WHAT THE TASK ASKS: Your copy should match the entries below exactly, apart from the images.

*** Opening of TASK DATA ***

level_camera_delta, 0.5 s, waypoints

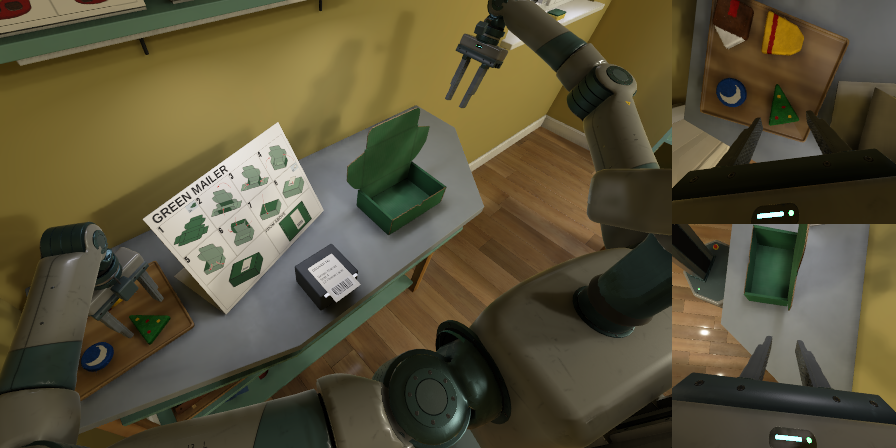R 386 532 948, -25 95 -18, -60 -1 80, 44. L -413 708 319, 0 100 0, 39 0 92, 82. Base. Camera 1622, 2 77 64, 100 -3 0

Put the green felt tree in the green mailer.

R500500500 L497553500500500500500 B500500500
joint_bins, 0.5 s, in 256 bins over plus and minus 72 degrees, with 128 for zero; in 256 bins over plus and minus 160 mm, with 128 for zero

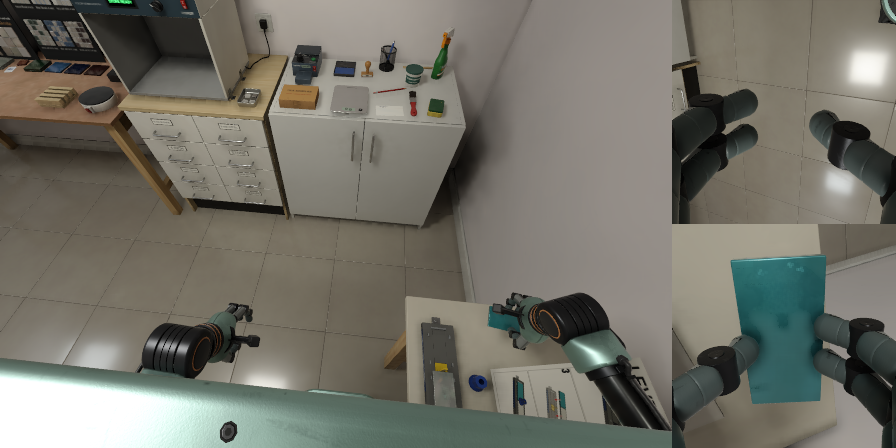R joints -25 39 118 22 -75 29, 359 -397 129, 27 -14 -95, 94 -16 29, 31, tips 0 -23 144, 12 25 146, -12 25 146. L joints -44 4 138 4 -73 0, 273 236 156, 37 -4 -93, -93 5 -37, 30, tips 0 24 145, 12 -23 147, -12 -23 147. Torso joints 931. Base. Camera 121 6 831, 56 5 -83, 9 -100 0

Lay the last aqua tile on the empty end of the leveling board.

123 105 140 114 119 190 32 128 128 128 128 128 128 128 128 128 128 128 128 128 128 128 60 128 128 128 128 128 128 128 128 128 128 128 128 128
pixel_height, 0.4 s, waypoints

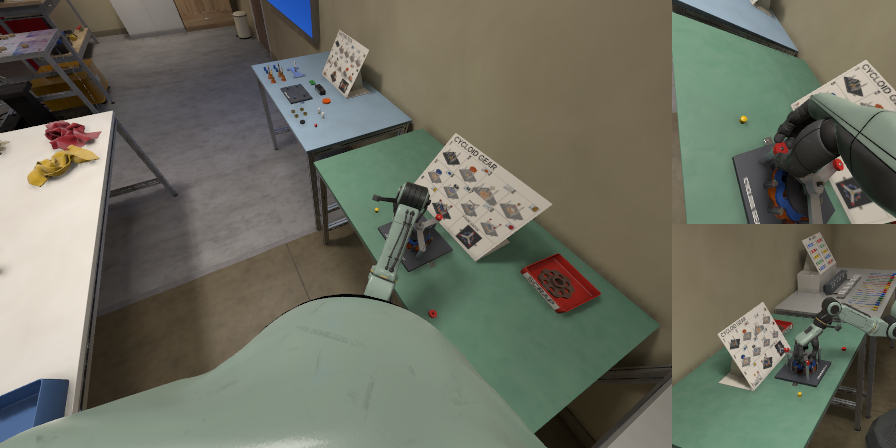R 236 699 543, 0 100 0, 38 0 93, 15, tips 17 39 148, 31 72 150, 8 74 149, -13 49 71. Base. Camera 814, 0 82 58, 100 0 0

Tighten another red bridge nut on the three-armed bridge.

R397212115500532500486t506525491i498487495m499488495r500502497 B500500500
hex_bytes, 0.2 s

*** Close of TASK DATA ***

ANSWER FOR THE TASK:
level_camera_delta, 0.5 s, waypoints

R 386 532 948, -25 95 -18, -60 -1 80, 44. L -413 708 319, 0 100 0, 39 0 92, 82. Base. Camera 1622, 2 77 64, 100 -3 0

Put the green felt tree in the green mailer.

R500500500 L497553500500500500500 B500500500
joint_bins, 0.5 s, in 256 bins over plus and minus 72 degrees, with 128 for zero; in 256 bins over plus and minus 160 mm, with 128 for zero

R joints -25 39 118 22 -75 29, 359 -397 129, 27 -14 -95, 94 -16 29, 31, tips 0 -23 144, 12 25 146, -12 25 146. L joints -44 4 138 4 -73 0, 273 236 156, 37 -4 -93, -93 5 -37, 30, tips 0 24 145, 12 -23 147, -12 -23 147. Torso joints 931. Base. Camera 121 6 831, 56 5 -83, 9 -100 0

Lay the last aqua tile on the empty end of the leveling board.

123 105 140 114 119 190 32 128 128 128 128 128 128 128 128 128 128 128 128 128 128 128 60 128 128 128 128 128 128 128 128 128 128 128 128 128
pixel_height, 0.4 s, waypoints

R 236 699 543, 0 100 0, 38 0 93, 15, tips 17 39 148, 31 72 150, 8 74 149, -13 49 71. Base. Camera 814, 0 82 58, 100 0 0

Tighten another red bridge nut on the three-armed bridge.

R397212115500532500486t506525491i498487495m499488495r500502497 B500500500
hex_bytes, 0.2 s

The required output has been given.